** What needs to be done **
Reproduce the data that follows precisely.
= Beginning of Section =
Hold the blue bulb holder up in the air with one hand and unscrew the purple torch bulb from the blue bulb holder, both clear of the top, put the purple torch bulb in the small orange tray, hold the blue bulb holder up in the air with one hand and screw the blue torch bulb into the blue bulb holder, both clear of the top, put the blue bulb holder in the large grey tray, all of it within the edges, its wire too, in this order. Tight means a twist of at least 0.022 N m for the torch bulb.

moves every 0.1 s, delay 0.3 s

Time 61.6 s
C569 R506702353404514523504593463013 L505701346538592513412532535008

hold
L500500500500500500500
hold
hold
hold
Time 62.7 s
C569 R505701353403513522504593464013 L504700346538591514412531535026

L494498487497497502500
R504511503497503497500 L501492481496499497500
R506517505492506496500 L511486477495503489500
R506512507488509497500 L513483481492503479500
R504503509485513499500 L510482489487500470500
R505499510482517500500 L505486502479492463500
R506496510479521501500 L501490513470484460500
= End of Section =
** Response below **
Hold the blue bulb holder up in the air with one hand and unscrew the purple torch bulb from the blue bulb holder, both clear of the top, put the purple torch bulb in the small orange tray, hold the blue bulb holder up in the air with one hand and screw the blue torch bulb into the blue bulb holder, both clear of the top, put the blue bulb holder in the large grey tray, all of it within the edges, its wire too, in this order. Tight means a twist of at least 0.022 N m for the torch bulb.

moves every 0.1 s, delay 0.3 s

Time 61.6 s
C569 R506702353404514523504593463013 L505701346538592513412532535008

hold
L500500500500500500500
hold
hold
hold
Time 62.7 s
C569 R505701353403513522504593464013 L504700346538591514412531535026

L494498487497497502500
R504511503497503497500 L501492481496499497500
R506517505492506496500 L511486477495503489500
R506512507488509497500 L513483481492503479500
R504503509485513499500 L510482489487500470500
R505499510482517500500 L505486502479492463500
R506496510479521501500 L501490513470484460500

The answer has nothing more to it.